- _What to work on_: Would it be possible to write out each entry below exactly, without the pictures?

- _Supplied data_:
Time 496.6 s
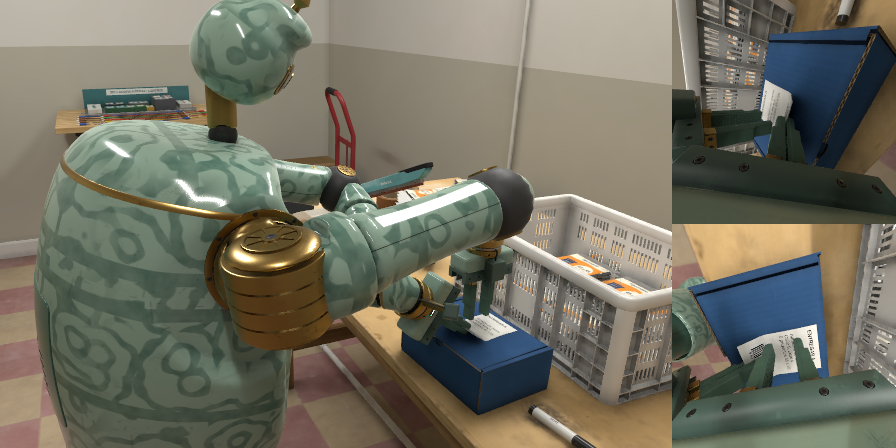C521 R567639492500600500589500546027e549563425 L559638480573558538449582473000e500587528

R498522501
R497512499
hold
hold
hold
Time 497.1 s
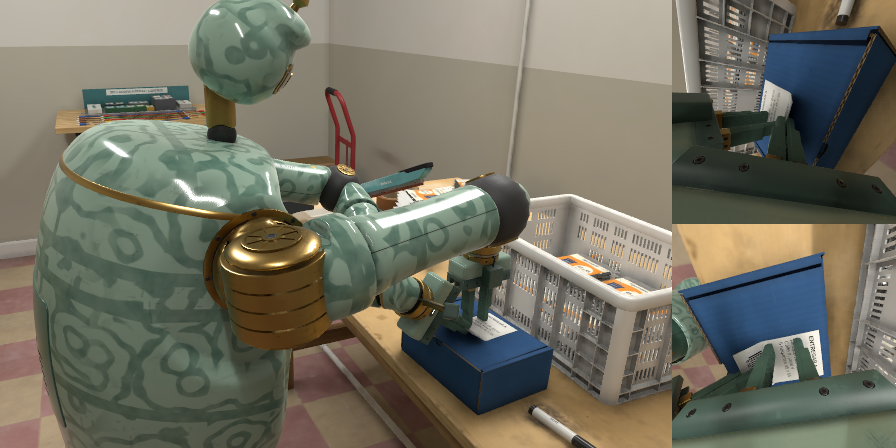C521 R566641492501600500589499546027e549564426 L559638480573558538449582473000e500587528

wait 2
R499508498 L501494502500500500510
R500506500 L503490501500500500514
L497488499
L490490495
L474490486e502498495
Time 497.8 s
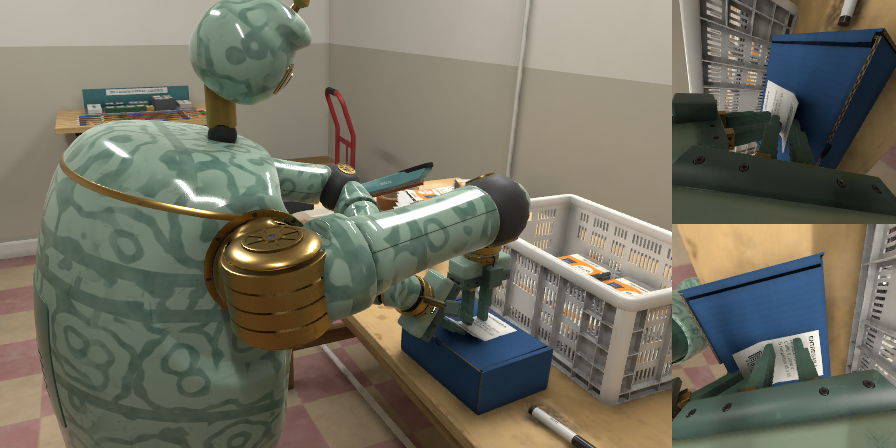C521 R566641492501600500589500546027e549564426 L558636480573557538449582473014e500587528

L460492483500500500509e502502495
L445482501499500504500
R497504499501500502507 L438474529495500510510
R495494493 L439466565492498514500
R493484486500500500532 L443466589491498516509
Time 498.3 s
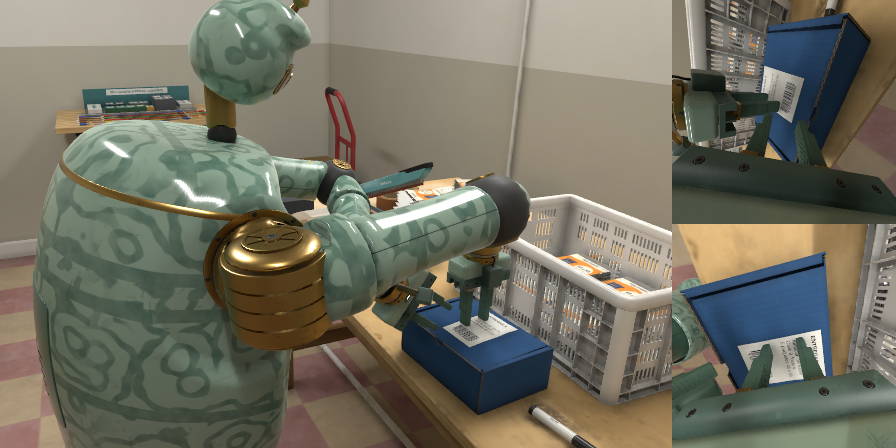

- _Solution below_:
Time 496.6 s
C521 R567639492500600500589500546027e549563425 L559638480573558538449582473000e500587528

R498522501
R497512499
hold
hold
hold
Time 497.1 s
C521 R566641492501600500589499546027e549564426 L559638480573558538449582473000e500587528

wait 2
R499508498 L501494502500500500510
R500506500 L503490501500500500514
L497488499
L490490495
L474490486e502498495
Time 497.8 s
C521 R566641492501600500589500546027e549564426 L558636480573557538449582473014e500587528

L460492483500500500509e502502495
L445482501499500504500
R497504499501500502507 L438474529495500510510
R495494493 L439466565492498514500
R493484486500500500532 L443466589491498516509
Time 498.3 s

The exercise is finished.